• 1 January 1985
    • journal article
    • research article
    • Vol. 160  (1) , 20-26
Abstract
A review of 60 neonates with perforation of the the gastrointestinal tract and peritonitis was undertaken to evaluate efficacy of current treatment. Perforation was most frequently associated with necrotizing enterocolitis, spontaneous gastric perforation, intestinal obstruction and feeding tube perforation of the duodenum. Primary closure of proximal gastrointestinal tract perforations and resections with diversion for distal perforations were the commonly used operative procedures.
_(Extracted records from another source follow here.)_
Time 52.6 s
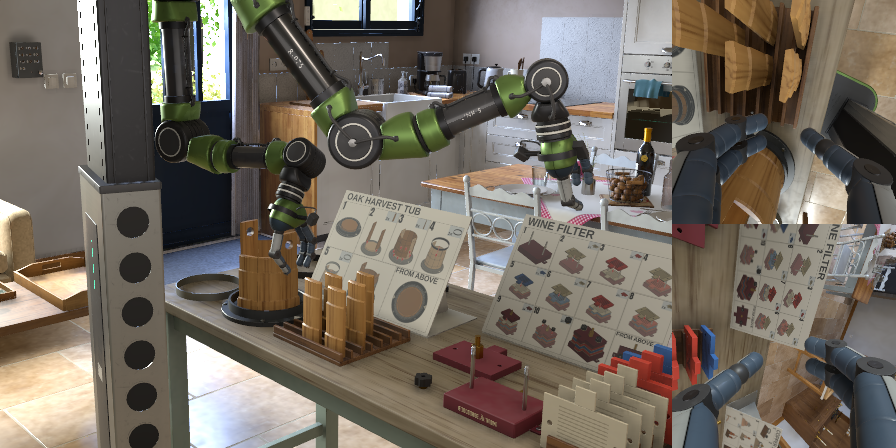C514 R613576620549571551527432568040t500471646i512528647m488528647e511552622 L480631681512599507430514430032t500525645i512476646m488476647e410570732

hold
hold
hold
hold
Mortality was 33%, with most deaths (80%) a result of sepsis or its complications. Increased risk of mortality was associated with lower birth weight lower weight for gestational age, males, initial serum pH < 7.30, delay in surgical treatment and feeding tube perforation. Peritoneal cultures were dominated by aerobic and facultative organisms with only 21% yielding mixed aerobic-anaerobic cultures. No anaerobes were retrieved from postoperative wound infections or abscesses, and only 1 of 22 postive blood cultures yielded an anaerobe. Antibiotic therapy included combinations of aminoglycoside beta-lactam antibiotics [ampicillin, gentamicin, kanamycin, and methicillin] and clindamycin. Improving survival in this population, particularly in infants less than 1 kg birth weight, was demonstrated.